Ah, Springtime in the Midwest. Hard ground yeilds and turns soggy. Plants, burst everywhere, full of hope. The soft air, filled with the perfume of tender blossoms, intoxicates. Our lawn, a small domain of nature in abbreviated glory, is lush with excitement. Our lawn, like many others in the neighborhood had been impishly punctuated with tiny, baby birds, freshly orphaned.
When I almost accidently step on one, my naive, childish trust in the rightness of the world was shattered forever like a dirty bomb transforming all of my true feelings into a puff of radioactive dust.
The bird was a baby robin. Its beak was wider than its skull and very cartiledge like but opened and closed at a calm, mechanical rate like a heart beat. When it’s beak reached it’s full span in the open mouth position, it appeared as if the head had actually turned itself inside out. I observed this function for some time more and eventually it occured to me that this bird was in need of some food. I panicked when I began to believe that the bird might starve to death, right then and there, with me taking no action. I thought fast: “What do birds eat?” The answers bombarded me, in rapid fire: “…bugs…mites…that’s a type of bug, so I already said that…worms, yes worms are bird food…NO TIME TO DIG UP WORMS…what are worms? slimy strips of muscle?…what’s a muscle made out of…HAMBURGER!”
I found a cardboard box in the garage and carefully transferred the baby bird into it. It peed all over me during transport. I became more frantic. The bird was still in danger of starvation. Dashing to the kitchen, I grabbed a package of hamburger out of the fridge and carefully rationed out an appropriate amount to feed the bird (which any child knows instinctively, is about the size of a golf ball).

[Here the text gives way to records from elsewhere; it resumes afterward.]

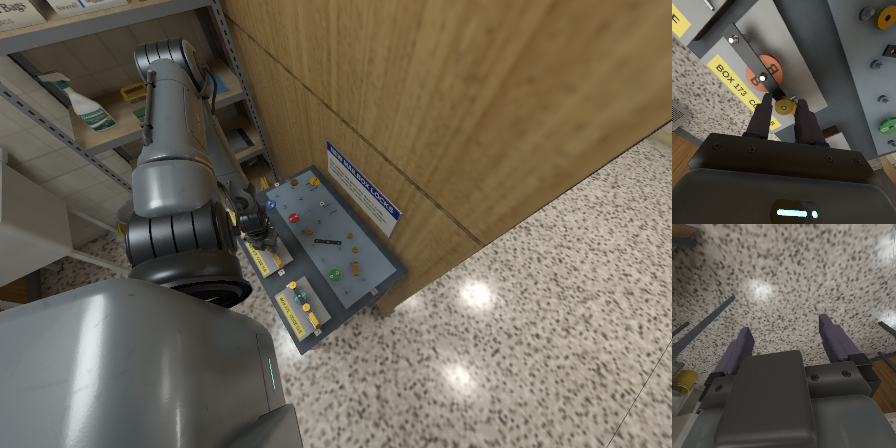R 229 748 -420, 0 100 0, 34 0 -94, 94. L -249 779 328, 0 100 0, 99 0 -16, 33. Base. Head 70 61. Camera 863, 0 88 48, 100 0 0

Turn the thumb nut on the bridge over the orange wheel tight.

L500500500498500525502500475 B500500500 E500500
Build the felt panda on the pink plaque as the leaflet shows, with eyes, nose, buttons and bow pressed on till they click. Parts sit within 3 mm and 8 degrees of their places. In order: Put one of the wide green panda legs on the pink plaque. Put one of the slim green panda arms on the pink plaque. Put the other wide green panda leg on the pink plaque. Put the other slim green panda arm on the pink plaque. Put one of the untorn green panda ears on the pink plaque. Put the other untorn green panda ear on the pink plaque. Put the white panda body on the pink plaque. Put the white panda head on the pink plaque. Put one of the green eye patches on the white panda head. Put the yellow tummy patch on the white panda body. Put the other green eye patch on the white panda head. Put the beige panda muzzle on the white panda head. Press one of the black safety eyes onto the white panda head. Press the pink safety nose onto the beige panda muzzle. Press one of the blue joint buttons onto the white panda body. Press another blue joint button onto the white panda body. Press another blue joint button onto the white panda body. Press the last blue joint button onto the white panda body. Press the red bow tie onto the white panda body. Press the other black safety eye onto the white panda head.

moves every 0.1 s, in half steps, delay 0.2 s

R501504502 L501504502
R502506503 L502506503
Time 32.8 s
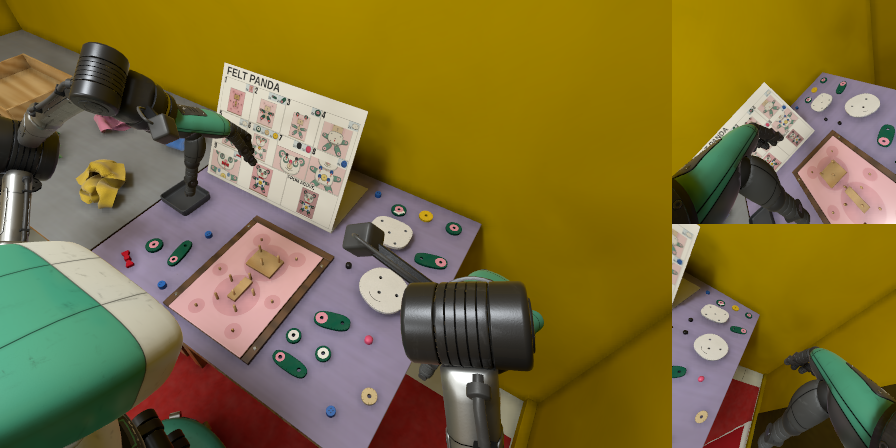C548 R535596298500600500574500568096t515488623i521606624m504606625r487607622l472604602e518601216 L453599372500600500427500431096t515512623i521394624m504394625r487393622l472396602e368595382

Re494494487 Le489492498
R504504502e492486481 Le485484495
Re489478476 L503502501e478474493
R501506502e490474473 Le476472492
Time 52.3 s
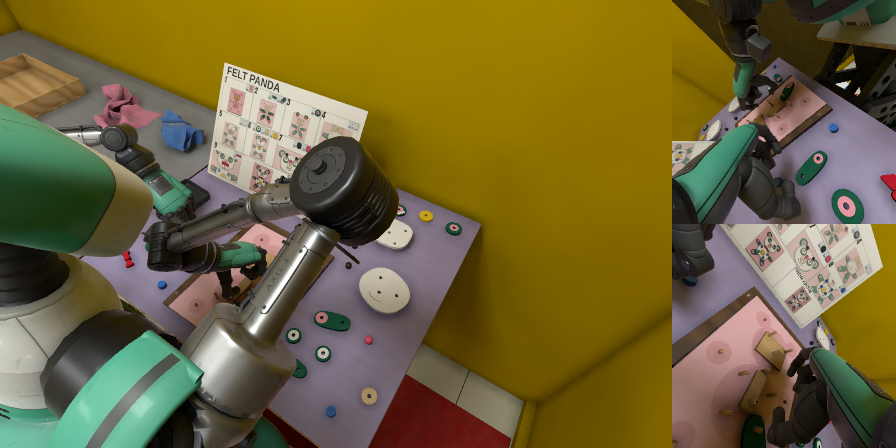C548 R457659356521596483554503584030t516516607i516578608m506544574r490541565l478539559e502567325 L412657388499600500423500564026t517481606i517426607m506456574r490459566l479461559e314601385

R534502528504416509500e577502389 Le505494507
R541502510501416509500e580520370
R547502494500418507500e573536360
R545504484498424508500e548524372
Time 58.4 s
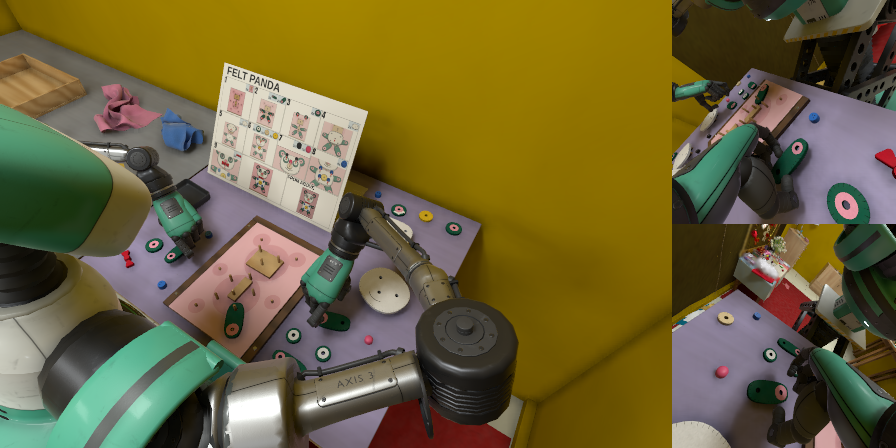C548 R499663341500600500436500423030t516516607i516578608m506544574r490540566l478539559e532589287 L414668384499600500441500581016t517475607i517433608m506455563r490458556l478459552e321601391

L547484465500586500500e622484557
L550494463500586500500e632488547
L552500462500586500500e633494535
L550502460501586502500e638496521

I ran back to the starving bird, rolling the hamburger between the palms of my hands, waiting to catch that perfect open beaked moment to feed the bird. Time stood still.The moment I dropped the meat ball from my hands, so elegantly in slow motion , I had a new realization “It’s the wrong shape!! NOT ball shaped, should be A WORM SHAPE!“. It was too late. The bird ‘caught’ the meat ball right in it’s beak, kindof sputtered and died instantly.
I can’t say if the impact of the meat ball hitting the bird killed it or if it suffocated from the meat ball blocking it’s air passage. I was sorry that I accidently killed the bird, I was trying to save it. I did learn a lot about how sneaky nature is, that day.
WOW – what a great way to celebrate our loving animals! Tell their stories -good and bad!
I never knew I needed a blog like this until I found it! Not that I like it when animals die, but can’t wait for the next episode!